Yuhong Zhang*, Lvqing Wang, Shenghui Li, Shengjue Yang and Hang Liu*
School of Electrical and Computer Engineering, Jilin Jianzhu University, Changchun 130118, China. E-mail: zhangyuhong@jlju.edu.cn

Received 3rd November 2023 , Accepted 23rd December 2023

First published on 18th January 2024


Abstract

In this paper, a series of Au/ZnO/In2O3 nanoparticles are synthesized by a facile one-step hydrothermal method. The gas sensing properties of Au/ZnO/In2O3 materials are investigated in detail. The response of 2%Au/1%ZnO/In2O3 material to isopropanol increases to six times that of pure In2O3 materials. In contrast to a pure In2O3 sensor, the optimal working temperature of the 2%Au/1%ZnO/In2O3 sensor decreases to 40 °C. The sensing mechanism of Au/ZnO/In2O3 nanoparticles is mainly explained through the influence of the n–n heterojunction formed by In2O3 and ZnO. In addition, the introduction of Au contributes to an increase in the gas response.

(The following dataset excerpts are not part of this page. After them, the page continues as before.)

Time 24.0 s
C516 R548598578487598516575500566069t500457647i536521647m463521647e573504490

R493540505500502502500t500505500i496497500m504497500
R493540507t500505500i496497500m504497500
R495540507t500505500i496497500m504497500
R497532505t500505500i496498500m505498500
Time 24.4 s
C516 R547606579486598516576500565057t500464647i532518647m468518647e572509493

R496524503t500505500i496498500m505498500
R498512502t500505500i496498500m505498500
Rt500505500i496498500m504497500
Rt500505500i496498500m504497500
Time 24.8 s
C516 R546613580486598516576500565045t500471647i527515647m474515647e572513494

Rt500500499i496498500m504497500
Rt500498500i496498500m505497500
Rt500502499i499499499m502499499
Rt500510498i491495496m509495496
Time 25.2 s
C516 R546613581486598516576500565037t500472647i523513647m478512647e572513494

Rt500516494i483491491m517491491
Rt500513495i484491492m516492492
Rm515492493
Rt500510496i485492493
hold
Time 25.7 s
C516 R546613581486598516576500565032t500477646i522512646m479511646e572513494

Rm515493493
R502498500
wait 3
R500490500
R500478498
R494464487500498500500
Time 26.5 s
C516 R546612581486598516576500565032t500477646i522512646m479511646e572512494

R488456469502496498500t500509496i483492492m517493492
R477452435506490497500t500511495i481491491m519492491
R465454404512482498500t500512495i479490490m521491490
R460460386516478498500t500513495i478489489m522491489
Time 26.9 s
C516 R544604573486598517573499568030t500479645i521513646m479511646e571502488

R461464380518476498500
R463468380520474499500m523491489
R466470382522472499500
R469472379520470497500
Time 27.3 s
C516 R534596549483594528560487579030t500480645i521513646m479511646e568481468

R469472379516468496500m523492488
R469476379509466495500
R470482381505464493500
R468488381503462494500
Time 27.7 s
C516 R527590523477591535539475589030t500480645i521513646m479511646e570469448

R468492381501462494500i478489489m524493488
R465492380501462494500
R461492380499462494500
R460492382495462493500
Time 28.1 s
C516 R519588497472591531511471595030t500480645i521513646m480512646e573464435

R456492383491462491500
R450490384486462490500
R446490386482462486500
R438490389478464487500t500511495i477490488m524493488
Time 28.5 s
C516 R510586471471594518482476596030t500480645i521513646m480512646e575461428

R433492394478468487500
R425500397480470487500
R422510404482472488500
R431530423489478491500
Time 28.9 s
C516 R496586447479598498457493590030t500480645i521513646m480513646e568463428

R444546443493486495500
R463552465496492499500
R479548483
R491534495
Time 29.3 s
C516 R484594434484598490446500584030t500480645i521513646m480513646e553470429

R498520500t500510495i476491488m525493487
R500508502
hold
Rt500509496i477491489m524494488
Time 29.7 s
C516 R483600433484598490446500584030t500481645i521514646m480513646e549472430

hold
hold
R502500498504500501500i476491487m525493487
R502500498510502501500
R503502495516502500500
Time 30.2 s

A possible reason is that the introduction of Au produces smaller sized particles on the sensor surface, creating a larger surface area, enhancing the response.


1 Introduction

Recently, many industrial exhaust gases have been generated with the development of industry, which will continuously contaminate the air and harm human health.1 Isopropanol (C3H8O), a typical volatile organic compound (VOC) gas, has attracted attention and has been used in many fields, such as pharmaceuticals, cosmetics, plastics, spices, and coatings.2,3 In particular, isopropanol is slightly toxic and shows a certain carcinogenicity, so the World Health Organization (WHO) lists it as a category-III carcinogen.3,4 When the concentration of isopropanol is less than 400 ppm, some symptoms such as dizziness and vomiting can be observed and can even irritate the eyes and respiratory tract, causing discomfort, while internal bleeding, high blood pressure and paralysis of the central nervous system will occur at high levels that can cause grave danger to humans.5,6 To sum up, the effective detection of isopropanol is undoubtedly crucial.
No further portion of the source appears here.